Begitu juga dengan "mewajibkan pemeriksaan intensif bagi Tenaga Kerja Indonesia (TKI) yang baru pulang dari luar negeri". Tidak semua TKI melakukan perilaku berisiko tertular HIV selama bekerja di luar negeri. Sebaliknya, warga Jatim yang melawat ke luar negeri untuk berbagai keperluan bisa saja melakukan perilaku berisiko di luar negeri, misalnya, melakukan hubungan seksual tanpa kondom dengan perempuan atau laki-laki selama di luar negeri.
Kalau konteksnya luar negeri, maka bukan hanya TKI tapi semua warga Jatim yang baru pulang dari luar negeri diwajibkan tes HIV agar tidak diskriminatif, melawan hukum dan melanggar HAM.
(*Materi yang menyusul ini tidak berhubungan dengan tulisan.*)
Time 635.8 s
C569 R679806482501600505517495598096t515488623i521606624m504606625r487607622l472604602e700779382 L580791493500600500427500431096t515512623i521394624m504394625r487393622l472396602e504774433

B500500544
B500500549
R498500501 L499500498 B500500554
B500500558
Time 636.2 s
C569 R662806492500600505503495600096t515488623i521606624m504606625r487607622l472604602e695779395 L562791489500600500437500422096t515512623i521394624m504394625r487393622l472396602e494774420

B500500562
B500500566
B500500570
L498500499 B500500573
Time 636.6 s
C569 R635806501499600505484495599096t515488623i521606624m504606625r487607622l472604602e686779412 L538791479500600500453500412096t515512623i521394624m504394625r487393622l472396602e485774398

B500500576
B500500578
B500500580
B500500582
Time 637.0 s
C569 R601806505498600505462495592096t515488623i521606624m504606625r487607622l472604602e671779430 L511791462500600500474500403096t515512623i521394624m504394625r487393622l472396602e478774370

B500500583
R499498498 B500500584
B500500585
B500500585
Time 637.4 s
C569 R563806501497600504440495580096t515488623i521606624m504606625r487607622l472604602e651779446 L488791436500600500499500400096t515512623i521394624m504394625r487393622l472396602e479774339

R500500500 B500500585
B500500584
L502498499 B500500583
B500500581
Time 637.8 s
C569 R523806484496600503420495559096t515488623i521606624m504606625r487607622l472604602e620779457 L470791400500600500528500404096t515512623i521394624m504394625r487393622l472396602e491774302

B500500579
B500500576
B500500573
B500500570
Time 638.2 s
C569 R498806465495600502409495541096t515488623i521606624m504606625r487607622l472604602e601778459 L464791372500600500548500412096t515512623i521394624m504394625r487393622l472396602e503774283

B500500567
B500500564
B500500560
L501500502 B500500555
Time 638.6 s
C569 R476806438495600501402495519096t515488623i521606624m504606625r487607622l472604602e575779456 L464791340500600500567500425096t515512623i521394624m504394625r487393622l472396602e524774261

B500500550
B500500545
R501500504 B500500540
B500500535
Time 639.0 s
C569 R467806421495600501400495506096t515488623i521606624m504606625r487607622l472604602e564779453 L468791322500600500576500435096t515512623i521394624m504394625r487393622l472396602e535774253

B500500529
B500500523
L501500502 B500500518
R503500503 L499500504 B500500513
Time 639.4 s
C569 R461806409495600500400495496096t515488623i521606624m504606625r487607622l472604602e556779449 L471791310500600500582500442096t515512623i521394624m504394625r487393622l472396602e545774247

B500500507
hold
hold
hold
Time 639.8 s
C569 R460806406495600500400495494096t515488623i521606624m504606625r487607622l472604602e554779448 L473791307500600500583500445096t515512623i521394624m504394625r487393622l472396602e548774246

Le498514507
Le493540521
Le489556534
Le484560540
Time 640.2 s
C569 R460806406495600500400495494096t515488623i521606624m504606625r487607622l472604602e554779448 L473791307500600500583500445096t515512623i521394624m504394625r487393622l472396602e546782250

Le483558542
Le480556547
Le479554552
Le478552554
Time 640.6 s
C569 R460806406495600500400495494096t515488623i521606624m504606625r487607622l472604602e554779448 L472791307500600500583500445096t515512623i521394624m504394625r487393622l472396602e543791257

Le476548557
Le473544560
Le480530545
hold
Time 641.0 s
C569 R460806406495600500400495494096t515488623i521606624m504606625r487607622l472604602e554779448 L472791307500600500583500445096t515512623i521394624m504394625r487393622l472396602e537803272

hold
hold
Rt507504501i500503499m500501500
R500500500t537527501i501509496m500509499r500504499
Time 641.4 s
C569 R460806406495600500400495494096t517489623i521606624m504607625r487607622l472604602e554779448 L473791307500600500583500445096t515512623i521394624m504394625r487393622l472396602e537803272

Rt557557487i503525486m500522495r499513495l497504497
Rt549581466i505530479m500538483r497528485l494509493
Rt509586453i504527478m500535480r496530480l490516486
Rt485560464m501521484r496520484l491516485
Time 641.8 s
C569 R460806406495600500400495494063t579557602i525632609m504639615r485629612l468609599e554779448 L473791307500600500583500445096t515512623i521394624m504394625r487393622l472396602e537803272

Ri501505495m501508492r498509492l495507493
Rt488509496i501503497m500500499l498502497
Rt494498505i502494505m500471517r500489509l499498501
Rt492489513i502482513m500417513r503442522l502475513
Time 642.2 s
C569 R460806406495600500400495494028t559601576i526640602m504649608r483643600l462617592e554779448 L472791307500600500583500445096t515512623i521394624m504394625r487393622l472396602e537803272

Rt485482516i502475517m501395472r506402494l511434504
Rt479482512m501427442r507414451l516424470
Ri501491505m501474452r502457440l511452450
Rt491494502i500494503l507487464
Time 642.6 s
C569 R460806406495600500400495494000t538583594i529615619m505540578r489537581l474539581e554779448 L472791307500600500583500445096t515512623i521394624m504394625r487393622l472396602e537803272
Di bagian lain Hartoyo mengatakan: "Penyelesaian Perda tersebut, ditargetkan selama dua bulan. Ini mengingat, arus tenaga kerja asing yang masuk ke Jatim semakin meningkat." Ini benar-benar tidak masuk akal karena HIV tidak bisa ditularkan melalui kegiatan sehari-hari, secara sosial dan di tempat kerja.
Pernyataan Hartoyo ini bisa diartikan bahwa warga Jatim akan melakukan perilaku seksual yang berisiko dengan tenaga kerja asing sehingga perlu diantisipasi dengan 'pemeriksaan intensif' terhadap tenaga kerja asing.
Apakah ini langkah yang arif dan bijaksana?
Tidak! Adalah hal yang mustahil melakukan tes HIV terhadap semua pekerja asing setiap saat karena hasil tes HIV hanya berlaku sampai pengambilan contoh darah untuk dites. Setelah tes HIV, biar pun hasilnya negatif, bisa saja terjadi penularan HIV kalau ybs. melakukan perilaku berisiko tertular HIV.
Mengusung Mitos
Itu artinya tes HIV bari pekerja asing tidak ada manfaatnya karena bak 'menggantang asap' yang buang-buang tenaga dan dana. Soalnya, risiko tertular HIV terjadi kapan saja sehingga tes HIV harus dilakukan juga setiap saat.
Jatim merupakan satu daerah yang getol menutup lokalisasi pelacuran. Â Menurut Soekarwo (Gubernur Jatim-pen.), di Jawa Timur terdapat 47 lokalisasi yang tersebar di sejumlah kabupaten dan kota. Itu sebabnya dia mengatakan Balong Cangkring merupakan lokalisasi prostitusi terakhir yang ditutup. (nasional.tempo.co, 22/5-2016). Walikota Surabaya, Tri Rismaharini, pun menutup lokalisasi pelacuran terkenal di Kota Surabaya, Dolly, 19/6-2014.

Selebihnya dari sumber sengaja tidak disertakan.